Un sien valet avait pour femme
Un petit bec assez mignon:
Le maître étant bon compagnon,
Eut bientôt empaumé la dame.
Cela ne plut pas au valet,
Qui les ayant pris sur le fait,
Vendiqua son bien de couchette,
A sa moitié chanta goguette,
L'appela tout net et tout franc...
Bien sot de faire un bruit si grand
Pour une chose si commune;
Dieu nous gard de plus grand' fortune.
Il fit à son maître un sermon.
Monsieur, dit-il, chacun la sienne
Ce n'est pas trop; Dieu et raison
Vous recommandent cette antienne.
Direz-vous, je suis sans chrétienne ?
Vous en avez à la maison
Une qui vaut cent fois la mienne.
Ne prenez donc pas tant de peine:
C'est pour ma femme trop d'honneur;
Il ne lui faut si gros monsieur.
Tenons-nous chacun à la notre;
N'allez point à l'eau chez un autre,
Ayant plein puits de ces douceurs;
Je m'en rapporte aux connaisseurs:
Si Dieu m'avait fait tant de grâce,
Qu'ainsi que vous je disposasse
De Madame, je m'y tiendrais,
Et d'une reine ne voudrais.
Mais puisqu'on ne saurait défaire
Ce qui s'est fait, je voudrais bien,
(Ceci soit dit sans vous déplaire)
Que content de votre ordinaire
Vous ne goûtassiez plus du mien.
Le patron ne voulut lui dire
Ni oui ni non sur ce discours;
Et commanda que tous les jours
On mît aux repas, près du sire,
Un pâté d'anguille; ce mets
Lui chatouillait fort le palais.
Avec un appétit extrême
Une et deux fois il en mangea:
Mais quand ce vint à la troisième
La seule odeur le dégoûta.
Il voulut sur une autre viande
Mettre la main; on l’empêcha:
Monsieur, dit-on, nous le commande:
Tenez-vous-en à ce mets-la:
Vous l'aimez, qu’avez-vous à dire ?
M'en voilà soûl, reprit le sire.
Et quoi toujours pâtés au bec !
Pas une anguille de rôtie !
Pâtés tous les jours de ma vie !
J'aimerais mieux du pain tout sec:
Laissez-moi prendre un peu du vôtre:
Pain de par Dieu, ou de par l'autre:
Au diable ces pâtés maudits;
Ils me suivront en paradis,
Et par-delà, Dieu me pardonne.
Le maître accourt soudain au bruit,
Et prenant sa part du déduit,
Mon ami, dit-il, je m’étonne
Que d'un mets si plein de bonté
Vous soyez si tôt dégoûté.
Ne vous ai-je pas ouï dire
Que c'était votre grand ragoût ?
Il faut qu'en peu de temps, beau sire
Vous ayez bien changé de goût ?
Qu'ai-je fait qui fût plus étrange ?
Vous me blâmez lorsque je change
Un mets que vous croyez friand,
Et vous en faites tout autant.
Mon doux ami, je vous apprends
Que ce n'est pas une sottise,
En fait de certains appétis,
De changer son pain blanc en bis:
Diversité c’est ma devise.
Quand le maître eut ainsi parlé,
Le valet fut tout consolé.
Non que ce dernier n‘eût à dire
Quelque chose encor là-dessus
Car après tout doit-il suffire
D’alléguer son plaisir sans plus ?
J’aime le change.
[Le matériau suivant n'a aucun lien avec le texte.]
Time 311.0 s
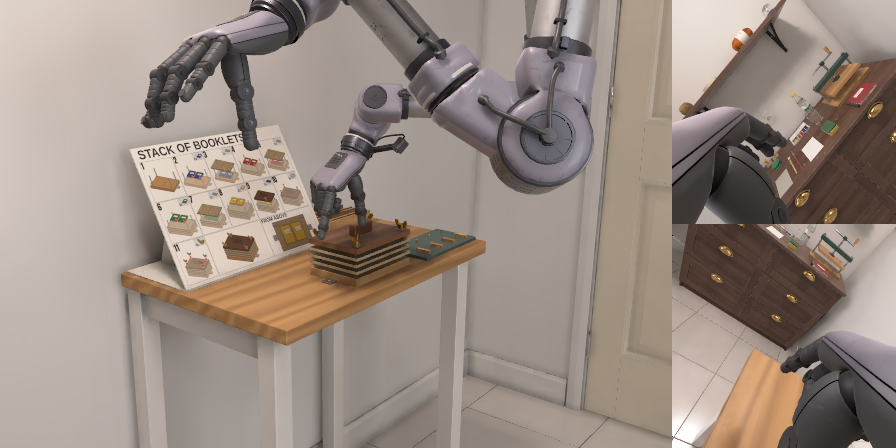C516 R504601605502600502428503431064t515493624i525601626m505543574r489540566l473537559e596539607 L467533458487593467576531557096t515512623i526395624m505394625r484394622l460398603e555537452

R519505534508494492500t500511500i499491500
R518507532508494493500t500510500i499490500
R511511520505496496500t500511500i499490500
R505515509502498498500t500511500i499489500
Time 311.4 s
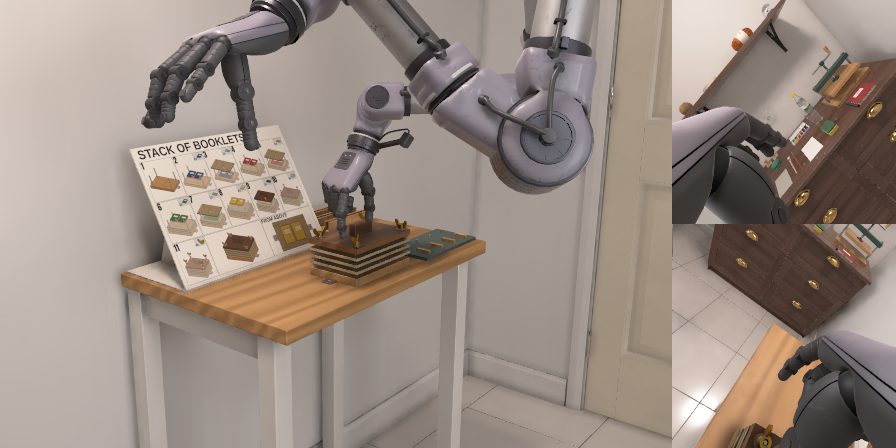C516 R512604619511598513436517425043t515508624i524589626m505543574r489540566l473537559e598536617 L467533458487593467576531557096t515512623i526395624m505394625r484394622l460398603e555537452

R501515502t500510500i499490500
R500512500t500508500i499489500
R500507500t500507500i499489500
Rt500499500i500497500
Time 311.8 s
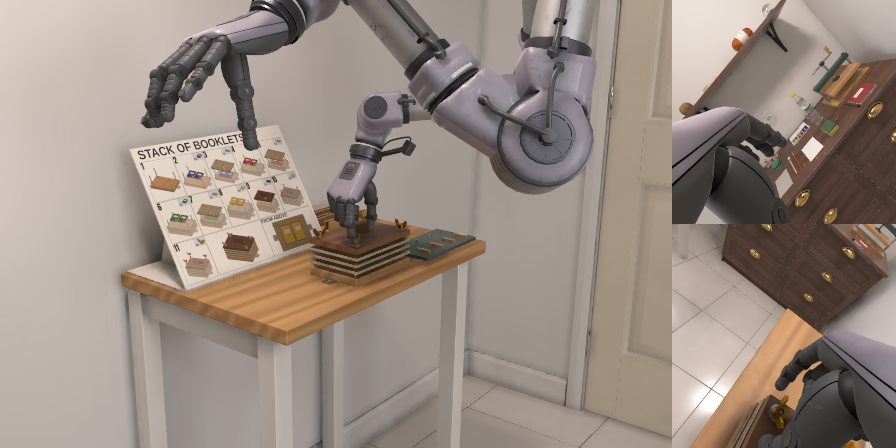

A la bonne heure,
On vous l'accorde; mais gagnez
S'il se peut les intéressés:
Cette voie est bien la meilleure:
Suivez-la donc. A dire vrai,
Je crois que l'amateur du change
De ce conseil tenta l'essai.
On dit qu'il parlait comme un ange,
De mots dorés usant toujours:
Mots dorés font tout en amours.
C'est une maxime constante:
Chacun sait qu'elle est mon entente:
J'ai rebattu cent et cent fois
Ceci dans cent et cent endroits:
Mais la chose est si nécessaire,
Que je ne puis jamais m'en taire,
Et redirai jusques au bout,
Mots dorés en amours font tout.
Ils persuadent la donzelle,
Son petit chien, sa demoiselle,
Son époux quelquefois aussi;
C'est le seul qu'il fallait ici
Persuader; il n'avait l'âme
Sourde à cette éloquence; et dame
Les orateurs du temps jadis
N'en ont de telle en leurs écrits.
Notre jaloux devint commode.
Même on dit qu’il suivit la mode
De son maître, et toujours depuis
Changea d'objets en ses déduits.
Il n'était bruit que d'aventures
Du chrétien et de créatures.
Les plus nouvelles sans manquer
Etaient pour lui les plus gentilles.
Par où le drôle en put croquer,
II en croqua, femmes et filles,
Nymphes, grisettes, ce qu’il put.
Toutes étaient de bonne prise;
Et sur ce point, tant qu'il vécut,
Diversité fut sa devise.
JEAN DE LA FONTAINE

Madame, ( Lettre de Proust à COLETTE)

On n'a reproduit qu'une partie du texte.